Image via Wikipedia
Microsoft's Open XML standard for Office documents is controversial. Depending on your point of view, it somewhere between a breakthrough in opening up the standard in which the world's most popular office suite saves documents, or a cynical ploy to counter the momentum behind OpenOffice and its rival Open Document XML standard. Amidst all the arguments, it is easy to lose sight of the simple fact that, whatever its merits, Microsoft Office does now save by default in an XML format.

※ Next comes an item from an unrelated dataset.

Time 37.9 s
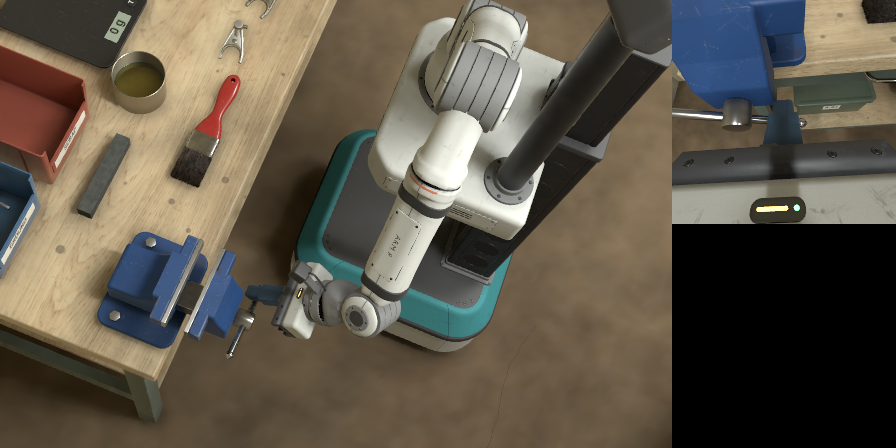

When Office 2007 came out, it was not really sensible to use the new XML formats, such as .docx for Word and .xlsx for Excel, outside the safety of an intranet. If you sent one as an email attachment, there was a good chance the recipient would not be able to read it. Still, now we have Office 2010 and SharePoint 2010, and Open XML has become both more important and less troublesome. It is the only format fully supported by the new Office Web Apps, for example. Further, most of us have had to come to terms with Open XML, at least to the extent that we can open them. Maybe it is time to see if the new formats might actually be useful.

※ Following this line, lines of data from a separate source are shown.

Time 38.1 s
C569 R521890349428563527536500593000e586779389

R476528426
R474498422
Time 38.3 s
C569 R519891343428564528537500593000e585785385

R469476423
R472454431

The most obvious advantage of XML is that you can read and write documents using standard XML libraries. There is no need to have Microsoft Office installed, or to try and run it behind the scenes on a web server in order to parse or generate documents. That said, an Open XML document is not a single file akin to an HTML page. Instead, it is a set of related XML files bundled together as a ZIP archive, using another Microsoft standard called the Open Packaging Convention (OPC) If you are curious, you can rename a .docx to .zip, extract the files, and have a look.
If you have in mind to generate Office documents using an XML library, the bad news is that it is not a trivial thing to get right. The good news, at least for .NET developers, is that Microsoft has an Open XML SDK that wraps this complexity. The further bad news though is that the SDK does not free you from having to understand how an Open XML document is put together.
I discovered this for myself after downloading the latest version of the SDK, newly updated for Office 2010. I wanted to investigate how easy it would be to have a web application generate Word documents for download. It turned out to be frustrating. There is what looks like a nice help document with the SDK, including Getting Started articles and a complete reference. Unfortunately, it does not tell the whole story. I was able to generate a simple document in no time, but was soon troubleshooting issues. For example, I found that whitespace at the end of text snippets was getting truncated, so that words ran together, until I figured out that a text element needs the space="preserve" attribute, wrapped by the .NET library as SpaceProcessingModeValues.Preserve. Using styles was also tricky. I followed the supplied article on applying a style to a paragraph, but although I used a standard Word style it was ignored. Styles are no use without a StylesDefinitionPart that contains definitions for the styles you will use.
In the end, the SDK documentation is little more than the famously lengthy Open XML specification, presented as classes and members instead of plain XML. There are few useful code examples.
Open XML is also verbose, and makes you realise how concise HTML is by comparison. You can embolden a word in HTML with a simple <b> element, but in Open XML you have to add a RunProperties element to the Run element that has your text, and then add the Bold element to RunProperties. Microsoft mitigates this verbosity by using very short element names; it is also one of the reasons for using ZIP compression on the final bundle.
It does get better, once you have done your homework on the OPC and Open XML, and created your own wrapper code for the .NET API. There is also a fantastic Productivity Tool included with the SDK, with which you can open and inspect Open XML documents. Its best feature is called Reflect Code, and generates the C# which creates the document you have opened. This means you can get a working example for any document, which can also be used as a starting point for your own document generation. For example, you can set up a document with some dummy text using the styles you need, generate the code, and then amend it to replace the dummy text with your own dynamic content. The only snag is that an innocent-looking and nearly blank Word document includes a large amount of metadata, themes and other stuff, so the generated code is over 2,000 lines long.
Microsoft could do a better job with the SDK documentation, but this is still a powerful tool for parsing and generating documents, and delivers a means of processing Microsoft Office files on the server without Office or SharePoint installed. If you want to know more, the official resource site is here. Finally, a commercial alternative with a more developer-friendly API for both binary and Open XML Office documents is Syncfusion's Essential DocIO; I've not used it but have heard good reports.